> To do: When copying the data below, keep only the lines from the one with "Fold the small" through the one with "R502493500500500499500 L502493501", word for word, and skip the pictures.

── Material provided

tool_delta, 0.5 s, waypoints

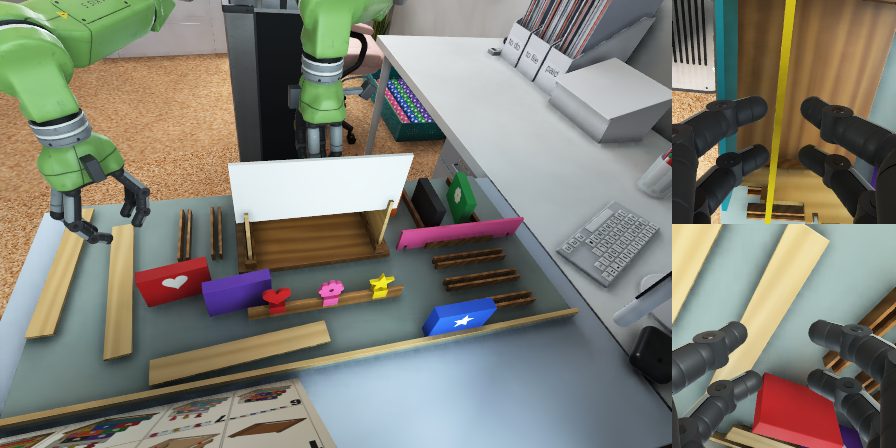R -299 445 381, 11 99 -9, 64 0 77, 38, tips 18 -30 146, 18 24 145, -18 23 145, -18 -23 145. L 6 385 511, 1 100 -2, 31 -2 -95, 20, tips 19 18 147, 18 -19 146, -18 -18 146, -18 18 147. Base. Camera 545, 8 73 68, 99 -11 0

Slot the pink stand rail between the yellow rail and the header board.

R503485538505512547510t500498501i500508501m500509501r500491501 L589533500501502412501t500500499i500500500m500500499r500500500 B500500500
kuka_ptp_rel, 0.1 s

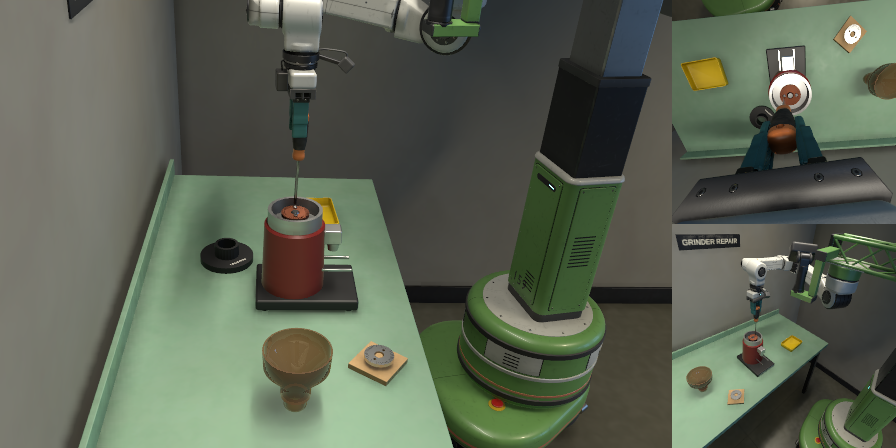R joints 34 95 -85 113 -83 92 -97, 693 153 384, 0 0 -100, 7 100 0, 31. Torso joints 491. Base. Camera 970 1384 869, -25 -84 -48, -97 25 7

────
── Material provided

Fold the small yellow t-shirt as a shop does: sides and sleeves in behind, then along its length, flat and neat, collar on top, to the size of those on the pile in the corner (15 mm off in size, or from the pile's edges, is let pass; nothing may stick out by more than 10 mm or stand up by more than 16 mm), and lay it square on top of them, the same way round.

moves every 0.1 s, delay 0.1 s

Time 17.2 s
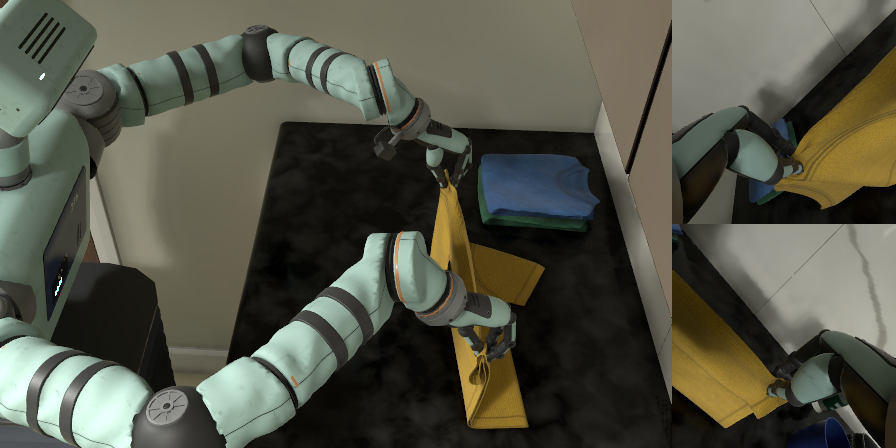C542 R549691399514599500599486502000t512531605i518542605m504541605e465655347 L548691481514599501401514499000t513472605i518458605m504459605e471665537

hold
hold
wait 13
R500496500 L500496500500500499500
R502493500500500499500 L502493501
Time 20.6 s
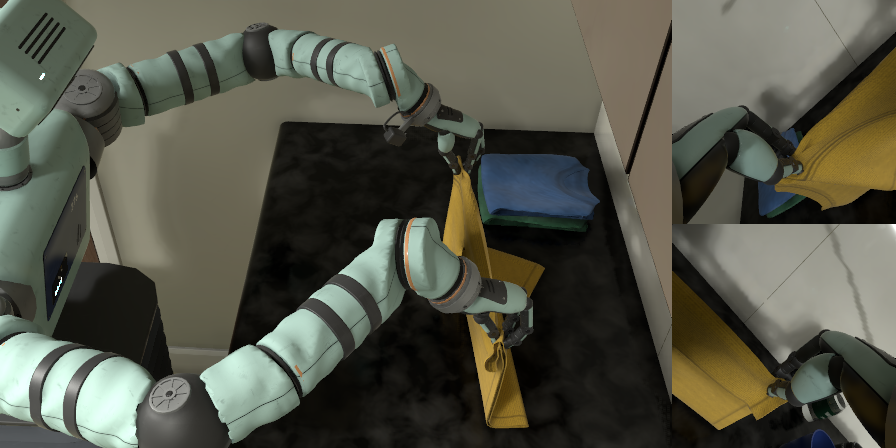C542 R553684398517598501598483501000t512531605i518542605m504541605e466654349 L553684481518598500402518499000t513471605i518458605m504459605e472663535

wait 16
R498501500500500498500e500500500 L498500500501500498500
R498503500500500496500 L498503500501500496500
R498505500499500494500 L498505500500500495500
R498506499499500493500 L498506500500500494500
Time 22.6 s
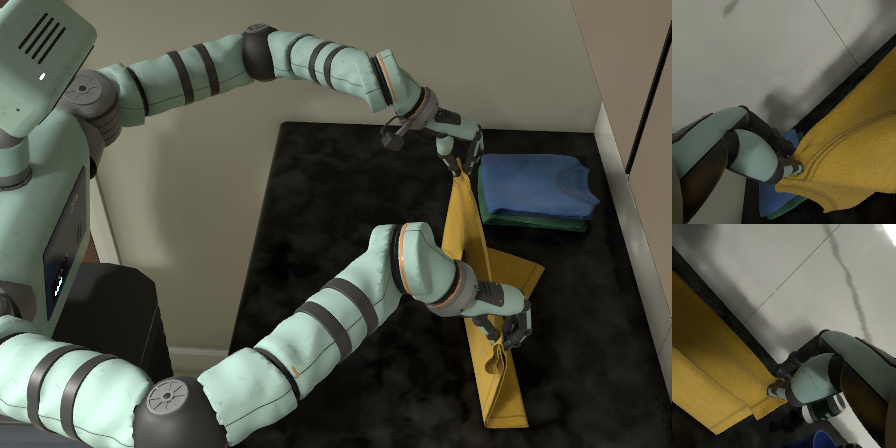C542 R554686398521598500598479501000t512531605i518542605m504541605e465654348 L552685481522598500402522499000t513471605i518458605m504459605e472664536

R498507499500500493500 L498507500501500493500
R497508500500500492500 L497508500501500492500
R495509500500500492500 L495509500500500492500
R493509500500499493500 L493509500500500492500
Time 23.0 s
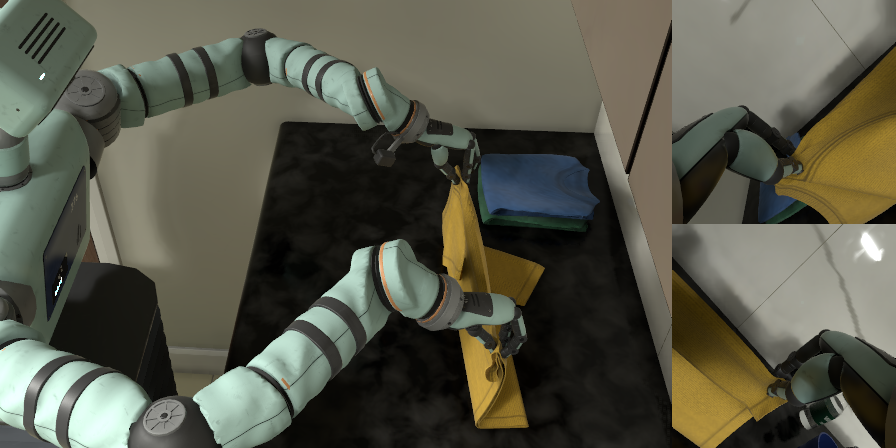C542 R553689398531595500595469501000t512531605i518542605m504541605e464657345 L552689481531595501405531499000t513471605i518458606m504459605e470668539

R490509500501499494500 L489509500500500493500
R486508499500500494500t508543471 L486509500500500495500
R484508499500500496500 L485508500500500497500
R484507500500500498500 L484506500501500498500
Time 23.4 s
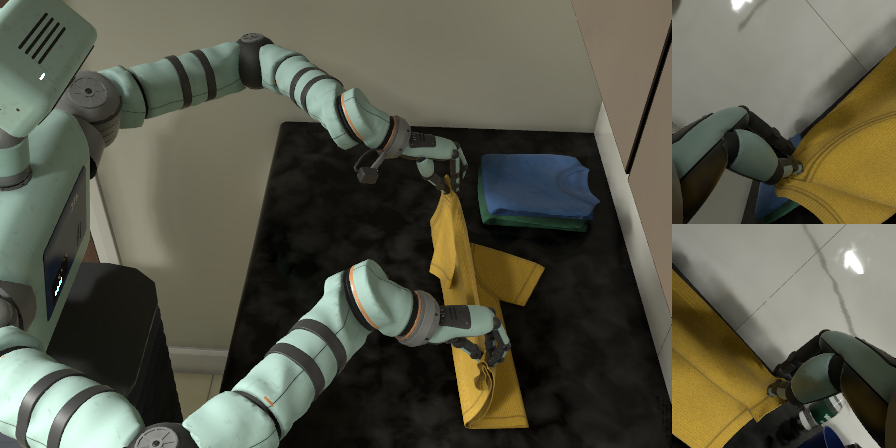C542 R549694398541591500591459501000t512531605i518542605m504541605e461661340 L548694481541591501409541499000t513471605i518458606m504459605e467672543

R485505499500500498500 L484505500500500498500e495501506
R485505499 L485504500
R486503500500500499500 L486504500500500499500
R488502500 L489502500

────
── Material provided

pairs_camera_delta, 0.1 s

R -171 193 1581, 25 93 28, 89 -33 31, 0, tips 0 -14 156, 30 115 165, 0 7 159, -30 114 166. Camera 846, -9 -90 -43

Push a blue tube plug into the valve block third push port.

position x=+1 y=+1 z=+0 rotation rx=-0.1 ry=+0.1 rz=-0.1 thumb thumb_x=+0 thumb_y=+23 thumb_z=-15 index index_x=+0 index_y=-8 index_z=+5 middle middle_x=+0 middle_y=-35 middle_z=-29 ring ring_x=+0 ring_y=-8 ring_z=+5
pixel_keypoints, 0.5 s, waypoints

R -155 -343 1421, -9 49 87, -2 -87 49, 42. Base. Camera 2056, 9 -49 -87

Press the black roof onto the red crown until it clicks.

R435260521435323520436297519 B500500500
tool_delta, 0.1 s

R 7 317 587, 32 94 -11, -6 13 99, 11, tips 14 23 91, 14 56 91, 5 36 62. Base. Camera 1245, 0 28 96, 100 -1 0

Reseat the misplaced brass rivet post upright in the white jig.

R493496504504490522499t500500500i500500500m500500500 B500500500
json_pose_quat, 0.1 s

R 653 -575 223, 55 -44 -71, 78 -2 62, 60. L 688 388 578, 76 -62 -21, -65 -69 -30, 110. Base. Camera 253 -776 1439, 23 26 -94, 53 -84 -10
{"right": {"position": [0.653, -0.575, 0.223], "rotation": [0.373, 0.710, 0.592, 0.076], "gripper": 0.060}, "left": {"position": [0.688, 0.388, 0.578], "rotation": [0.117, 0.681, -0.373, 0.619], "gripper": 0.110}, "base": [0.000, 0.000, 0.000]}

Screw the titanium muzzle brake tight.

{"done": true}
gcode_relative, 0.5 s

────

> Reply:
Fold the small yellow t-shirt as a shop does: sides and sleeves in behind, then along its length, flat and neat, collar on top, to the size of those on the pile in the corner (15 mm off in size, or from the pile's edges, is let pass; nothing may stick out by more than 10 mm or stand up by more than 16 mm), and lay it square on top of them, the same way round.

moves every 0.1 s, delay 0.1 s

Time 17.2 s
C542 R549691399514599500599486502000t512531605i518542605m504541605e465655347 L548691481514599501401514499000t513472605i518458605m504459605e471665537

hold
hold
wait 13
R500496500 L500496500500500499500
R502493500500500499500 L502493501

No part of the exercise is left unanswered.